Two major loan facilities that enabled American International Group (AIG) to ride through a Force 5 financial typhoon have been fully repaid, the Federal Reserve Bank of New York (FRBNY) announced late Thursday.
In fact, AIG said in a separate statement, it has calculated that the FRBNY is likely to make up to $6 billion net profit on its $58.12 billion loan to AIG through the two facilities, Maiden Lane II and Maiden Lane III.
The $24.3 billion loaned to AIG in the fall of 2008 through the Maiden Lane II facility was repaid in full in April.
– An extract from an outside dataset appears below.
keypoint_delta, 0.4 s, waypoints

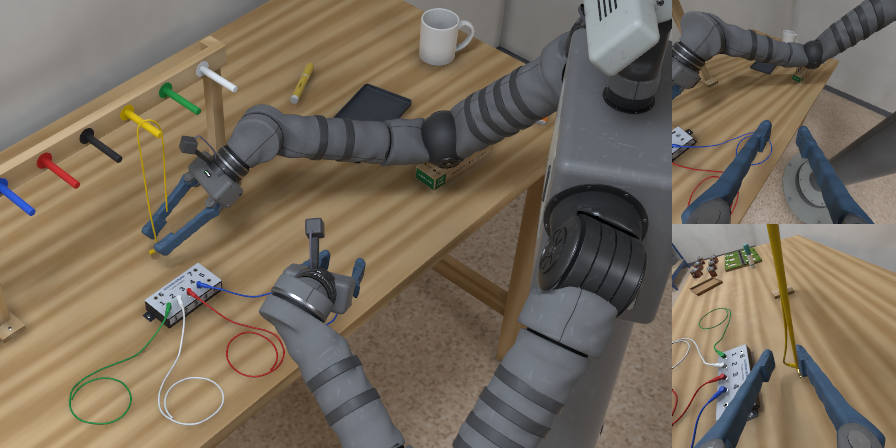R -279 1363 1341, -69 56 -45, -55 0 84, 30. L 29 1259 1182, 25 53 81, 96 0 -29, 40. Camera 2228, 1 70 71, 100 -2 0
The facility was collateralized by $39 billion in residential mortgage-backed securities that were originally collateralized by the reserves of AIG's 13 life insurance subsidiaries.
The latest sales were from a $28.82 loan collateralized by exotic collateralized debt obligations backed by mortgage-backed securities held in the so-called Maiden Lane III facility.
The approximate face value of the securities held in the Maiden Lane III portfolio was $62.1 billion; it reflected markdowns in value AIG had already taken against its earnings.
Maiden Lane III was used to cancel credit-default swaps that AIG had sold to protect counterparties against losses. The insurer needed to be rescued after it was unable to meet collateral calls from banks that included Goldman Sachs Group Inc., Deutsche Bank, Paribas and Societe Generale SA.